Commission staff investigated and found SEIU1199NW made three expenditures totaling $430,000 on Oct. 3 and two others, totaling $2,400, on Oct. 21, that were not reported until Nov. 11.
Those included a pair of $200,000 contributions to the political campaign committees of the state House and Senate Democratic caucuses, according to the commission’s online database.
On Thursday, May 22, assistant attorney general Susie Giles-Klein, representing the commission staff, said there was no evidence the union acted intentionally to deceive voters. But, she said, this is an established committee and its finance officials should have known the rules.
Commissioners deliberated briefly in executive session before emerging and voting 3-0 to impose the penalty.

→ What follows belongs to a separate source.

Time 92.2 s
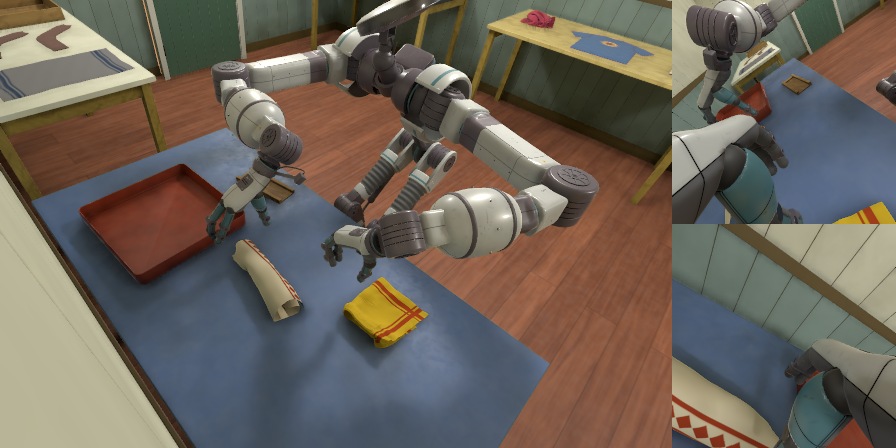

Union officials did not speak at the hearing.
In December, an attorney for SEIU1199NW acknowledged the late filing but denied it was done willfully.
“The Union regrets its error and supports the work of the PDC and its mission. However, as the error was unintentional, the Union requests that a written warning be used as a remedy for this inadvertent violation,” attorney Carson Flora wrote to the commission’s compliance officer.
Let’s Go Washington founder Brian Heywood, a conservative who helped finance six state ballot initiatives, including one that would have repealed Washington’s climate policy, criticized the commission’s action as too lenient for “one of the most active political organizations in the state.”
“They knew what they were doing by hiding that information,” Heywood said in a statement. “This is one of the most serious public disclosure infractions and should be treated as such, but they were given a relatively minor penalty by the PDC despite admitting their guilt.”
He said it raises questions about whether the campaign watchdog is “giving preferential treatment to politically aligned organizations.”